Валентина Олеговна скривилась в негодовании.
— Да я не видела еще большего отчаянья и сожаления, чем у него в глазах! — возмущенно добавила она.
Надя спустилась по лестницам. Мы с Валентиной Олеговной следили за тем, как она медленно передвигается, долго смотрит на дверь, и после выходит на улицу, так же не спеша, двигаясь в сторону беседки.
— Она много времени проводит, разглядывая цветы, — не отрывая от нее взгляда, сказал я.
— Раньше Надя разглядывала картины Босха. Даже шизофреникам надоедает одно и то же.
Валентина Олеговна обернулась ко мне.
— Знакомая как-то рассказала — она медсестрой работала в психиатрии, где Надя лежала, — как к Наде пришла Марина, сказать о сердечном приступе Владимира. Когда она рассказала о его смерти, Надя начала смеяться.
— Смеяться?
Я представил смеющуюся Надю и тетю Марину, потерявшую не только мужа, но и отчасти дочь. От этой картины стало не по себе.

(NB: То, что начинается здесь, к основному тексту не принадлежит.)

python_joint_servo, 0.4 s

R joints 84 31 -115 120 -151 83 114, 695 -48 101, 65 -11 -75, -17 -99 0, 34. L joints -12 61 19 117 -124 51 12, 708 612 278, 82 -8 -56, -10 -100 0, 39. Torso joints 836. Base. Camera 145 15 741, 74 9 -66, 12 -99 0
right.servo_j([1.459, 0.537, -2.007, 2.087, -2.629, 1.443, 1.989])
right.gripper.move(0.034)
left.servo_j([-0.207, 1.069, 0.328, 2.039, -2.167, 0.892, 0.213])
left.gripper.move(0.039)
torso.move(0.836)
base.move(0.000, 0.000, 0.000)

Через окно я увидел Надю, обнявшую колени. В одиночестве она глядела на цветы, и глаза у нее по-прежнему были стеклянными, и душа ее, казалось, одеревенела вместе с телом. И вправду, — дерево и стекло.
— Она не просто смеялась, — сказала Валентина Олеговна, — она хохотала. Да, так мне сказали. Хохотала. А Марина ничего в ответ не говорила, просто смотрела на нее и все, а потом залепила такую пощечину, что Надя упала с кровати. Все так всполошились, а Наде хоть бы что: сидит на полу и хохочет, а в глазах слезы стоят.

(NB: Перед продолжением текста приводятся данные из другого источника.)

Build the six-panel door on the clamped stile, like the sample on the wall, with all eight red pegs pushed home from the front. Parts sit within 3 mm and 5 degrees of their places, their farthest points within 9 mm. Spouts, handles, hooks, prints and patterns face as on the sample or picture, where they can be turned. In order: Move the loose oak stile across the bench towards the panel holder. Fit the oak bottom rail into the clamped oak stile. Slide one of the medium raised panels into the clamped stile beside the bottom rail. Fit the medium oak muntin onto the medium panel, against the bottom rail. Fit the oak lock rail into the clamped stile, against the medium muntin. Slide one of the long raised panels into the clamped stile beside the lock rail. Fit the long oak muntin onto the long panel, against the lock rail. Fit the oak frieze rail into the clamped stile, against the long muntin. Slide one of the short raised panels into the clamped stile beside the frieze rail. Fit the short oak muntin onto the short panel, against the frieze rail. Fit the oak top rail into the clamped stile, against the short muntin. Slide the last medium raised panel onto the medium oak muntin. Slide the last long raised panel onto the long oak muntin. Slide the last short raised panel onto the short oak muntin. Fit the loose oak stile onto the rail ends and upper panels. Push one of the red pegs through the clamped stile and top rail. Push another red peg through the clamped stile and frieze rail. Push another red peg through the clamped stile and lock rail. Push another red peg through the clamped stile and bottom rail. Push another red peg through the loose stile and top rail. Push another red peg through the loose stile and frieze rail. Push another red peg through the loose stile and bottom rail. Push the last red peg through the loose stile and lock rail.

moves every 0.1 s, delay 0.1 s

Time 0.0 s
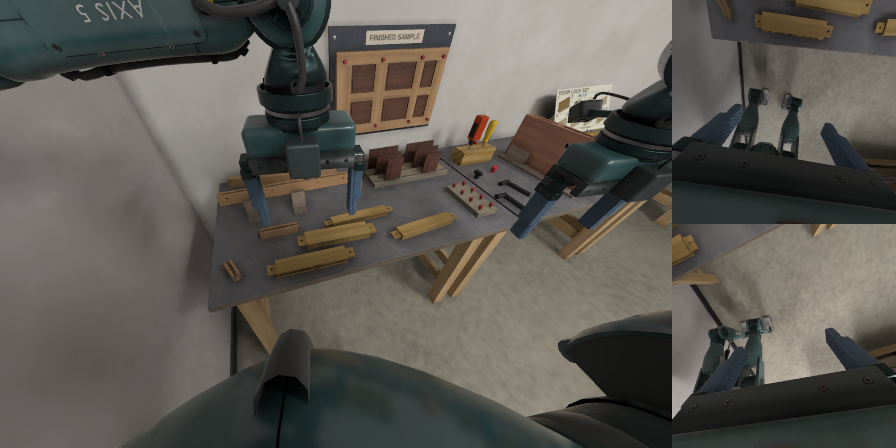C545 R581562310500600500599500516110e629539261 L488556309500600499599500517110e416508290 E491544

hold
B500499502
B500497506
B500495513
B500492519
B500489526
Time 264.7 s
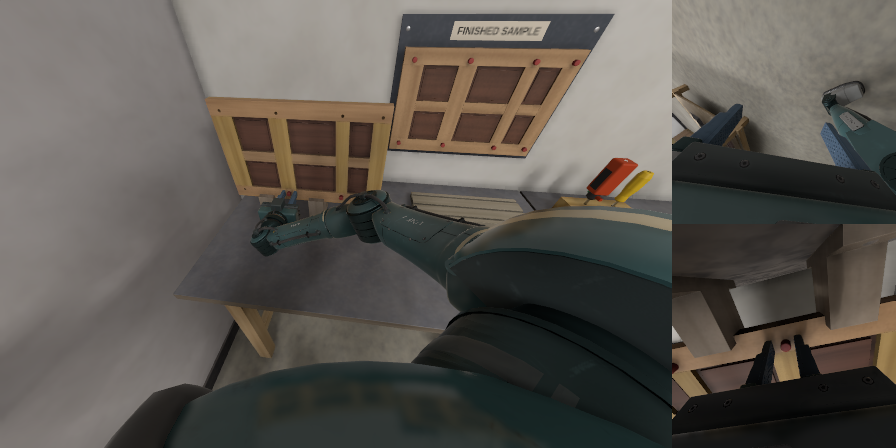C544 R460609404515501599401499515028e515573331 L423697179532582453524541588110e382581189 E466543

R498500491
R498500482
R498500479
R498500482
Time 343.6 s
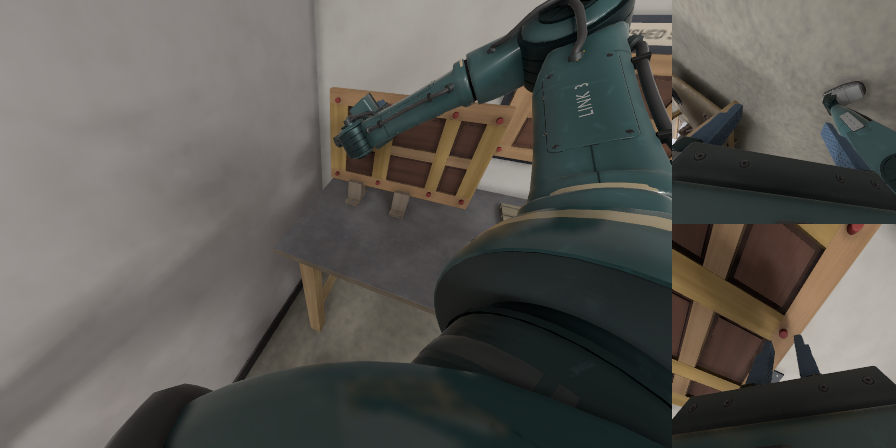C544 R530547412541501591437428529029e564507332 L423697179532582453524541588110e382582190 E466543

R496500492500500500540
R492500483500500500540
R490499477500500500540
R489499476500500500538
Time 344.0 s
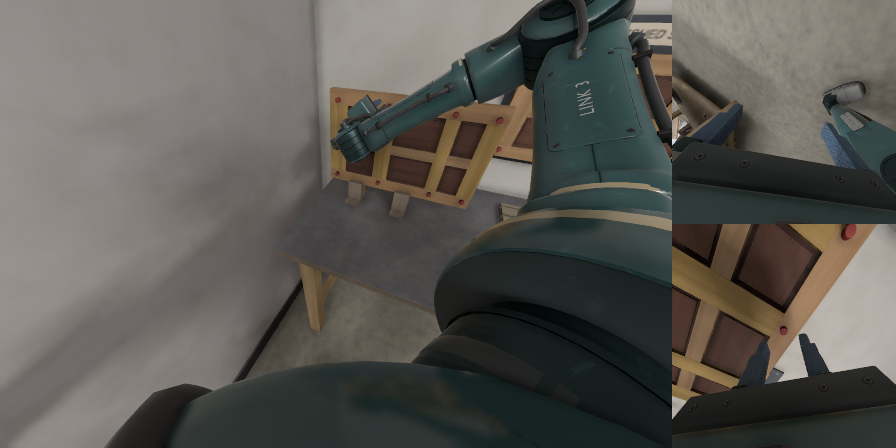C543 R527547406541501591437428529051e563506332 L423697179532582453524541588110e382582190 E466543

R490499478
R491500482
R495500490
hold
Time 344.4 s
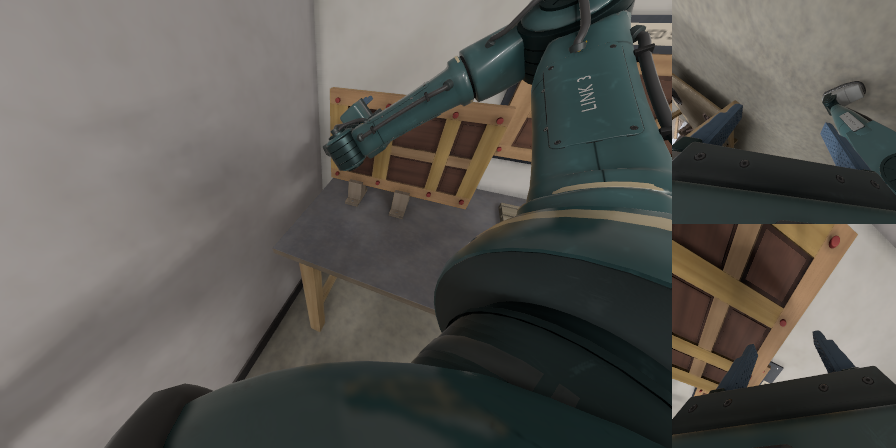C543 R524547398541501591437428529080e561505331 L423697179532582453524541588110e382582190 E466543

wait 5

Валентина Олеговна помолчала и добавила:
— Бедная девочка, ей богу.
— Тетю Марину тоже жалко.
— Она сильная, справится.
Мы замолчали. Тишина снова взошла на престол, и только ветер завывал, стучась в окна. Валентина Олеговна встала со словами:
— Пора ей лекарства принять, что ли.
Надя
Мама сидела в папином кресле и читала книгу. Ее рука машинально поглаживала мою руку.
На кухне свистел чайник, было слышно, как Дима хлопал дверцами и гремел кружками.— Сколько тебе ложек сахара, Надя? — услышала я его голос.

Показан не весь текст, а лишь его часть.